If we let $g^{(0)}=x^xln(x)$ and using the chain rule we have $\frac{f^{(1)}}{f^{(0)}}=\frac{d}{dx}g^{(0)}$ , i.e. $f^{(1)}=f^{(0)}g^{(1)}$

If we also let $y^{(0)}=x^x$ and $z^{(0)}=ln(x)$ then we can see that $g^{(0)}=y^{(0)}z^{(0)}$ . Furthermore, we can find the first derivative of $y^{(0)}$ by again taking the natural log on both sides and using the chain rule.
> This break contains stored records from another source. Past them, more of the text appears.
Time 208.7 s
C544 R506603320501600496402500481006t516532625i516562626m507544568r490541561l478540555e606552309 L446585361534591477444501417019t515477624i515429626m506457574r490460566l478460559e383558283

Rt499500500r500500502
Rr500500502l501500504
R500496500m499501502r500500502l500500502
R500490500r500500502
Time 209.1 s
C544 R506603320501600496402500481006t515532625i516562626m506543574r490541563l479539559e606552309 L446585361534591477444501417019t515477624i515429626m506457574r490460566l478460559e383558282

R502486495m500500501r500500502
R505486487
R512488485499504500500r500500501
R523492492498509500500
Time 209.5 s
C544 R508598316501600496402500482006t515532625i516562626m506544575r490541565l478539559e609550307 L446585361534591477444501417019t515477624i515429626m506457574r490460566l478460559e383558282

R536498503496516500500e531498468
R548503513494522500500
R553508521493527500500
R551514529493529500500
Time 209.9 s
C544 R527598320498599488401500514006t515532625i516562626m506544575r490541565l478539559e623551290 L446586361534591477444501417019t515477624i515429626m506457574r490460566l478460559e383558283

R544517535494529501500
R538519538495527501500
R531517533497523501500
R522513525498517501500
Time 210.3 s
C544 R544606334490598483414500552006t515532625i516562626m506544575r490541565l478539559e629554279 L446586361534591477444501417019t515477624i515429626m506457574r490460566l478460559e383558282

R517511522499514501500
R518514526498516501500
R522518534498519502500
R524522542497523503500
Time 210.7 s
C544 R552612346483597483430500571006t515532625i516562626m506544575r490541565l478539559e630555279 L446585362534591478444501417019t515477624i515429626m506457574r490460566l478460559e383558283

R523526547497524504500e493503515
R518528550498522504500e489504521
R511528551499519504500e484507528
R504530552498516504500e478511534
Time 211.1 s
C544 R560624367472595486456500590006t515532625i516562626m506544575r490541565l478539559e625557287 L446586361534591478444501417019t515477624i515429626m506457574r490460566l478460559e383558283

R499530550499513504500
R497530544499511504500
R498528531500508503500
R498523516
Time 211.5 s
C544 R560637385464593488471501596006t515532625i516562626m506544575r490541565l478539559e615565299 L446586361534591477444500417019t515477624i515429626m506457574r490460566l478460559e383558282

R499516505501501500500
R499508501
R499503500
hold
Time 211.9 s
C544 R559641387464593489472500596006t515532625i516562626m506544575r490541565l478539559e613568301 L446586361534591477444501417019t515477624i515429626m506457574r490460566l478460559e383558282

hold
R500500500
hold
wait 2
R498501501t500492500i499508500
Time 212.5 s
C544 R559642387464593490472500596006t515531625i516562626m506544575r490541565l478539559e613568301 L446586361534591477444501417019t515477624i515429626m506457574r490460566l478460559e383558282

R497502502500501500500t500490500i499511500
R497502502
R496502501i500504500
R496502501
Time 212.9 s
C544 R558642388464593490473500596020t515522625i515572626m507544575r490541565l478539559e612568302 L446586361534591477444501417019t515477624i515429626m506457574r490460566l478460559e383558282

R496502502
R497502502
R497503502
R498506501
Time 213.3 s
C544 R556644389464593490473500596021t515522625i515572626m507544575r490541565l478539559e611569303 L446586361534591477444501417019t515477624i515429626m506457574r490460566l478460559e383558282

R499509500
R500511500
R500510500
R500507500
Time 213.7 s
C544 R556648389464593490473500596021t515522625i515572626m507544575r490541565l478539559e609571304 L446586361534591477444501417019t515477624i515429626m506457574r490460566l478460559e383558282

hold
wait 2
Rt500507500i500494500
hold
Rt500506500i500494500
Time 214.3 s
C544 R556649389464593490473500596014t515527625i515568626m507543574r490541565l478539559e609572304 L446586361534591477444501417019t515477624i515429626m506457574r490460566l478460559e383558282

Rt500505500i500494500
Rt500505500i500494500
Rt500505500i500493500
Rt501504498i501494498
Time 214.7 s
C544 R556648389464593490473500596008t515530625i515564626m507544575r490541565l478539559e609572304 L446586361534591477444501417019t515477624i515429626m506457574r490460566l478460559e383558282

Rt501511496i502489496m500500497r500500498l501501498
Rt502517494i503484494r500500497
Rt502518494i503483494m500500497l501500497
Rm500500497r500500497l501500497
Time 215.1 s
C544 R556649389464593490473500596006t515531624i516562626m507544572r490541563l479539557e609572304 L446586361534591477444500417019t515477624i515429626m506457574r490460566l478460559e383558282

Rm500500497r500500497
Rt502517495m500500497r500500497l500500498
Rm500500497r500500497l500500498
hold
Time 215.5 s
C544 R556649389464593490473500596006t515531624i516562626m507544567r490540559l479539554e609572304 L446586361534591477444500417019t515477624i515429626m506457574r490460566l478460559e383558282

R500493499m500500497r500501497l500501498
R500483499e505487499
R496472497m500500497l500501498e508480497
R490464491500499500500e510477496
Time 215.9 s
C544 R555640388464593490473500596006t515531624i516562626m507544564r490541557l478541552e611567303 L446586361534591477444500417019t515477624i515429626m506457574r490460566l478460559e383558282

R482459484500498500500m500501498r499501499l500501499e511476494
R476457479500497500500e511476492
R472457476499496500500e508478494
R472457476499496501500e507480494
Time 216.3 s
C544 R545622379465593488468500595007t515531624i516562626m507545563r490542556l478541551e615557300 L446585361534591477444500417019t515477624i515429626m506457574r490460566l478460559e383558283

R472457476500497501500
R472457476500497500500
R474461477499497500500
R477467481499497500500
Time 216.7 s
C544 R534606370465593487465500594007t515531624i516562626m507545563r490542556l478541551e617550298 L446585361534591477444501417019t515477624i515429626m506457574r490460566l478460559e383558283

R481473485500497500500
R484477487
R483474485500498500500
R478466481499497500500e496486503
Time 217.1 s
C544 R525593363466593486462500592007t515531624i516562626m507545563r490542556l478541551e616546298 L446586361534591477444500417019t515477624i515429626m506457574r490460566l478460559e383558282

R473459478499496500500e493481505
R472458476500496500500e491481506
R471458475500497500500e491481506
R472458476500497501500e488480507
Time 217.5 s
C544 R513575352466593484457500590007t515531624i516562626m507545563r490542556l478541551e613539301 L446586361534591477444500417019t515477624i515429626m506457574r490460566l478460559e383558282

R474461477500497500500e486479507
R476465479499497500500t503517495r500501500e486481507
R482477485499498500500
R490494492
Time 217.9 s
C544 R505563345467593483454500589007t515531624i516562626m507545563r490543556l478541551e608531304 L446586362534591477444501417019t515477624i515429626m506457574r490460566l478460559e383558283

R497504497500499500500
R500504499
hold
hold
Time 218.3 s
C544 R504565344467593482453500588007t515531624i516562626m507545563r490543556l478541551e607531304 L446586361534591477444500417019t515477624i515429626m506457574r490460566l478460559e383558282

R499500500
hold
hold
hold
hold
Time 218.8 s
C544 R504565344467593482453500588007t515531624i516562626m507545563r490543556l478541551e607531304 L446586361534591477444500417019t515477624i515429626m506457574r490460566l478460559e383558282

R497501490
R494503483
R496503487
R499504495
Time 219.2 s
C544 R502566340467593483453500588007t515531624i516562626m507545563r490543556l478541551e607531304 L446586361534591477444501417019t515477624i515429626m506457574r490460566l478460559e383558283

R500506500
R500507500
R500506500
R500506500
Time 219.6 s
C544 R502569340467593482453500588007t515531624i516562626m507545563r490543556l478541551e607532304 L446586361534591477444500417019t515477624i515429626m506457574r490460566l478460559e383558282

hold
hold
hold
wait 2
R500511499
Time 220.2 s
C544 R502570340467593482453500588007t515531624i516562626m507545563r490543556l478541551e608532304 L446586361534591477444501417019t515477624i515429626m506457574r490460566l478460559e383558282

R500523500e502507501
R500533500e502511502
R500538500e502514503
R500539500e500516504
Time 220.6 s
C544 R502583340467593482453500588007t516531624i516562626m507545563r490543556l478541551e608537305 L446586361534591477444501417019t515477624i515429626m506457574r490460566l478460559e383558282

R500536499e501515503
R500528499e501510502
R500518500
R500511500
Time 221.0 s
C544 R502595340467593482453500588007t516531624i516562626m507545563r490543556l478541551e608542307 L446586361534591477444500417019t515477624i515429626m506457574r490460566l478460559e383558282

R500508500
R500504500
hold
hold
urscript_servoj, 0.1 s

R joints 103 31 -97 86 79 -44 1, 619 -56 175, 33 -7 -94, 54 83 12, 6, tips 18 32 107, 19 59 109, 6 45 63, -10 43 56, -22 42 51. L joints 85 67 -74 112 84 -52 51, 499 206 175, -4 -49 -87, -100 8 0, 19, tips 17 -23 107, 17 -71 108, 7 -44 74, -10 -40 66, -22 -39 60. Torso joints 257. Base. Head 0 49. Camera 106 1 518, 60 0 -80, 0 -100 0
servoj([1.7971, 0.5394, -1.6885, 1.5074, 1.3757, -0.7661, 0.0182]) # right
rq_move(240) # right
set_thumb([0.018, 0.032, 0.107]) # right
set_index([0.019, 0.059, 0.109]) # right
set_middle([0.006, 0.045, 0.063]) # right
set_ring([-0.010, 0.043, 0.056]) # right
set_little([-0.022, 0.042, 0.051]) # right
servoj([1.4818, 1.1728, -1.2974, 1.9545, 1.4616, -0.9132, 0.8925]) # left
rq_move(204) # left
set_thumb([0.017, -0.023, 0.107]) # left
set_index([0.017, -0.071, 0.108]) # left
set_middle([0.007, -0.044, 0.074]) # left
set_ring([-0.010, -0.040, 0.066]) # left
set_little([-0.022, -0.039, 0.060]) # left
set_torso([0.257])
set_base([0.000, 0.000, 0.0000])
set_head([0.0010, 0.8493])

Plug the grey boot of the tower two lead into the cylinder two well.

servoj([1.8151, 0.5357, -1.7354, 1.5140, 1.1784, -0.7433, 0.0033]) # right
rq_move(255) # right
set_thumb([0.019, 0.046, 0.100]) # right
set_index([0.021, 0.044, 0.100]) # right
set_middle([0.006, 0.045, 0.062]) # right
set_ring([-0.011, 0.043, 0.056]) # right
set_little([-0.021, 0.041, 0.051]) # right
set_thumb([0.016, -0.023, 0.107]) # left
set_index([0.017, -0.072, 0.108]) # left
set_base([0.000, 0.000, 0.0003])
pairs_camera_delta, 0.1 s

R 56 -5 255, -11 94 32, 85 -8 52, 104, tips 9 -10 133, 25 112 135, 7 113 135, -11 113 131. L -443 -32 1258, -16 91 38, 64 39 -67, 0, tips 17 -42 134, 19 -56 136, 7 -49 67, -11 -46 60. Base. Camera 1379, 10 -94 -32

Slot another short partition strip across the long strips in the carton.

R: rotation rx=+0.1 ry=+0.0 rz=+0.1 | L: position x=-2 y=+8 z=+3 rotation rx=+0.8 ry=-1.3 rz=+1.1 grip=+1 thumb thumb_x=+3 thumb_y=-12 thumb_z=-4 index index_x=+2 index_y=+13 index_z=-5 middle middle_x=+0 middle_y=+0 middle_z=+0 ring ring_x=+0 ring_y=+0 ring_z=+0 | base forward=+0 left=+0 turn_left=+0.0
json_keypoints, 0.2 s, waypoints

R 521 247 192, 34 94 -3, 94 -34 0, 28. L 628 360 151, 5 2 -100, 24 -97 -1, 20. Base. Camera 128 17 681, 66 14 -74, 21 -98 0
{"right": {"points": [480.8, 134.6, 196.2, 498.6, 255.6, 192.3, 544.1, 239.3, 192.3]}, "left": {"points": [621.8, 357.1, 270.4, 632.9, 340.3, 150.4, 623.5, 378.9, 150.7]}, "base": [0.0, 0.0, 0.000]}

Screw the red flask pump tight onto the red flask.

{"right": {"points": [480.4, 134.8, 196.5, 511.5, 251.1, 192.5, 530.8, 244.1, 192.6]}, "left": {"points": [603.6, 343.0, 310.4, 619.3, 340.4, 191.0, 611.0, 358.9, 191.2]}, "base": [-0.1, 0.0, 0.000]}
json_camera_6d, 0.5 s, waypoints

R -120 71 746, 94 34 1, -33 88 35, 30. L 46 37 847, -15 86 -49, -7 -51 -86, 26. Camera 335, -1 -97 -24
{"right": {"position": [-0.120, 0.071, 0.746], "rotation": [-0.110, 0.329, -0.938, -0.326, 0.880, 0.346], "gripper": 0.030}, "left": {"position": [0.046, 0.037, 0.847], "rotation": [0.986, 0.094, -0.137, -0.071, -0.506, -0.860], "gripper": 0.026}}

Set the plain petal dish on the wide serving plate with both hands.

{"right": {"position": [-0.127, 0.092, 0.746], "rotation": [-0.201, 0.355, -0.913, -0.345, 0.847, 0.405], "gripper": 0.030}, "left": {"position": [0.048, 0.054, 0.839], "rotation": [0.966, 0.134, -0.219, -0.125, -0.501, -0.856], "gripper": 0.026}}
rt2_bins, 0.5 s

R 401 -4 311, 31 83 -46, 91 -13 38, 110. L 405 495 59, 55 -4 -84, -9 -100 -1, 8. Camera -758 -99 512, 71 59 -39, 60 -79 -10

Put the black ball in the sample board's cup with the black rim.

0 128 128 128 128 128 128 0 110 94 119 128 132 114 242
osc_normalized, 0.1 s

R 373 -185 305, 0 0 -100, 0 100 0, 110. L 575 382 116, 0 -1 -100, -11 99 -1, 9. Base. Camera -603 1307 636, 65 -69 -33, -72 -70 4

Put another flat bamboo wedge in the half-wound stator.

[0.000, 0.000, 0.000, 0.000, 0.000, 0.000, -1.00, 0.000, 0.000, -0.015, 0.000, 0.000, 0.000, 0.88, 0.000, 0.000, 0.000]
Thus $ln(y^{(0)})=ln(x^x)=xln(x)$ . i.e. $\frac{y^{(1)}}{y^{(0)}}=\frac{d}{dx}xln(x)=x×\frac{1}{x}+ln(x)=1+z^{(0)}$ , i.e. $y^{(1)}=y^{(0)}(1+z^{(0)})$

So we can see that all of the derivatives of $f^{(0)}$ are dependent on higher derivatives and derivatives of $z^{(0)}$ . So the first 7 derivatives of $z^{(0)}$ are $z^{(0)}=ln(x)$ , $z^{(1)}=\frac{1}{x}$ , $z^{(2)}=-\frac{1}{x^2}$ , $z^{(3)}=\frac{2}{x^3}$ , $z^{(4)}=-\frac{6}{x^4}$ , $z^{(5)}=\frac{24}{x^5}$ , $z^{(6)}=-\frac{120}{x^6}$ and $z^{(7)}=\frac{720}{x^7}$ .

And letting $x=1$ gives $z^{(0)}(1)=0$ , $z^{(1)}(1)=1$ , $z^{(2)}(1)=-1$ , $z^{(3)}(1)=2$ , $z^{(4)}(1)=-6$ , $z^{(5)}(1)=24$ , $z^{(6)}(1)=-120$ and $z^{(7)}(1)=720$ .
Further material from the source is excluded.